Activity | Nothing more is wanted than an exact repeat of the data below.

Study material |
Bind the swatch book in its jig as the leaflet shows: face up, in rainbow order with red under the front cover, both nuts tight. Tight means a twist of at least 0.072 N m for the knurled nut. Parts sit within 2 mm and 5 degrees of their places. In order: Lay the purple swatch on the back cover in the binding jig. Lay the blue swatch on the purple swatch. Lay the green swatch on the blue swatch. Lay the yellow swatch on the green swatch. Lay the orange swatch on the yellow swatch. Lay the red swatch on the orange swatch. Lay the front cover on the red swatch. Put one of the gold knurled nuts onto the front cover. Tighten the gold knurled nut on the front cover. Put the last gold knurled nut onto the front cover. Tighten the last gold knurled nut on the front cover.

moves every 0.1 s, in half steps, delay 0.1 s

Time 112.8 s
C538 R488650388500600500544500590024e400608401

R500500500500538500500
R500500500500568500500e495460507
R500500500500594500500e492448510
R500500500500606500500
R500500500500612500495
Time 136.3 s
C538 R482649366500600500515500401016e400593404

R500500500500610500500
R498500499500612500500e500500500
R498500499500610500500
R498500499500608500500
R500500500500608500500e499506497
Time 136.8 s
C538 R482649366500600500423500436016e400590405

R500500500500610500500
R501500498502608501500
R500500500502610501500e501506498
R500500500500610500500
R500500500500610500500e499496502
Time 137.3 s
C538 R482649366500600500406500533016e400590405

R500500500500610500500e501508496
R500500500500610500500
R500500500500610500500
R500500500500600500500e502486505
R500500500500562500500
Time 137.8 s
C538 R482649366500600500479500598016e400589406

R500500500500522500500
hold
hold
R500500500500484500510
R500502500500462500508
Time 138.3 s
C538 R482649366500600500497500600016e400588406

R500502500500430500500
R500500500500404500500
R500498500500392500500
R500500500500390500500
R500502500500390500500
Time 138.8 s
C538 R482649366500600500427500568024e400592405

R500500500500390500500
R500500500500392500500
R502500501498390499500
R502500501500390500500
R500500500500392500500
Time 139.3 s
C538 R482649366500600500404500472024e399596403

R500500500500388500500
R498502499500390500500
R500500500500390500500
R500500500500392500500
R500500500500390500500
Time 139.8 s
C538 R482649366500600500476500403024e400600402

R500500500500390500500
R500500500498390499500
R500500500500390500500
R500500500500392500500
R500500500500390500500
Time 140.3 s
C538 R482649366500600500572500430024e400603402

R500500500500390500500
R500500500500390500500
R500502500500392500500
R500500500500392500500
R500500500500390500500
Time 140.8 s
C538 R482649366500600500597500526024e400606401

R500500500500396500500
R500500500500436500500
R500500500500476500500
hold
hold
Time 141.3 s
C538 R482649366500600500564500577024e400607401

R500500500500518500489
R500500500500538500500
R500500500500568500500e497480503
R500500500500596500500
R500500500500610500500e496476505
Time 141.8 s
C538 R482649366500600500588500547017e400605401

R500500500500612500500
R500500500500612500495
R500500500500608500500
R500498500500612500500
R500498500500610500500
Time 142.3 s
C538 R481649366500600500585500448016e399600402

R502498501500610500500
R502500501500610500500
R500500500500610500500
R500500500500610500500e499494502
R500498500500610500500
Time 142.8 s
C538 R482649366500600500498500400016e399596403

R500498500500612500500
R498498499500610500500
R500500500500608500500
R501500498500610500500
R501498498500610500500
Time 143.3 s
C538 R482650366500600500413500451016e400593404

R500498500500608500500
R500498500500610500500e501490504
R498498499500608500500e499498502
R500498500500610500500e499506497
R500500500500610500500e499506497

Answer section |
Bind the swatch book in its jig as the leaflet shows: face up, in rainbow order with red under the front cover, both nuts tight. Tight means a twist of at least 0.072 N m for the knurled nut. Parts sit within 2 mm and 5 degrees of their places. In order: Lay the purple swatch on the back cover in the binding jig. Lay the blue swatch on the purple swatch. Lay the green swatch on the blue swatch. Lay the yellow swatch on the green swatch. Lay the orange swatch on the yellow swatch. Lay the red swatch on the orange swatch. Lay the front cover on the red swatch. Put one of the gold knurled nuts onto the front cover. Tighten the gold knurled nut on the front cover. Put the last gold knurled nut onto the front cover. Tighten the last gold knurled nut on the front cover.

moves every 0.1 s, in half steps, delay 0.1 s

Time 112.8 s
C538 R488650388500600500544500590024e400608401

R500500500500538500500
R500500500500568500500e495460507
R500500500500594500500e492448510
R500500500500606500500
R500500500500612500495
Time 136.3 s
C538 R482649366500600500515500401016e400593404

R500500500500610500500
R498500499500612500500e500500500
R498500499500610500500
R498500499500608500500
R500500500500608500500e499506497
Time 136.8 s
C538 R482649366500600500423500436016e400590405

R500500500500610500500
R501500498502608501500
R500500500502610501500e501506498
R500500500500610500500
R500500500500610500500e499496502
Time 137.3 s
C538 R482649366500600500406500533016e400590405

R500500500500610500500e501508496
R500500500500610500500
R500500500500610500500
R500500500500600500500e502486505
R500500500500562500500
Time 137.8 s
C538 R482649366500600500479500598016e400589406

R500500500500522500500
hold
hold
R500500500500484500510
R500502500500462500508
Time 138.3 s
C538 R482649366500600500497500600016e400588406

R500502500500430500500
R500500500500404500500
R500498500500392500500
R500500500500390500500
R500502500500390500500
Time 138.8 s
C538 R482649366500600500427500568024e400592405

R500500500500390500500
R500500500500392500500
R502500501498390499500
R502500501500390500500
R500500500500392500500
Time 139.3 s
C538 R482649366500600500404500472024e399596403

R500500500500388500500
R498502499500390500500
R500500500500390500500
R500500500500392500500
R500500500500390500500
Time 139.8 s
C538 R482649366500600500476500403024e400600402

R500500500500390500500
R500500500498390499500
R500500500500390500500
R500500500500392500500
R500500500500390500500
Time 140.3 s
C538 R482649366500600500572500430024e400603402

R500500500500390500500
R500500500500390500500
R500502500500392500500
R500500500500392500500
R500500500500390500500
Time 140.8 s
C538 R482649366500600500597500526024e400606401

R500500500500396500500
R500500500500436500500
R500500500500476500500
hold
hold
Time 141.3 s
C538 R482649366500600500564500577024e400607401

R500500500500518500489
R500500500500538500500
R500500500500568500500e497480503
R500500500500596500500
R500500500500610500500e496476505
Time 141.8 s
C538 R482649366500600500588500547017e400605401

R500500500500612500500
R500500500500612500495
R500500500500608500500
R500498500500612500500
R500498500500610500500
Time 142.3 s
C538 R481649366500600500585500448016e399600402

R502498501500610500500
R502500501500610500500
R500500500500610500500
R500500500500610500500e499494502
R500498500500610500500
Time 142.8 s
C538 R482649366500600500498500400016e399596403

R500498500500612500500
R498498499500610500500
R500500500500608500500
R501500498500610500500
R501498498500610500500
Time 143.3 s
C538 R482650366500600500413500451016e400593404

R500498500500608500500
R500498500500610500500e501490504
R498498499500608500500e499498502
R500498500500610500500e499506497
R500500500500610500500e499506497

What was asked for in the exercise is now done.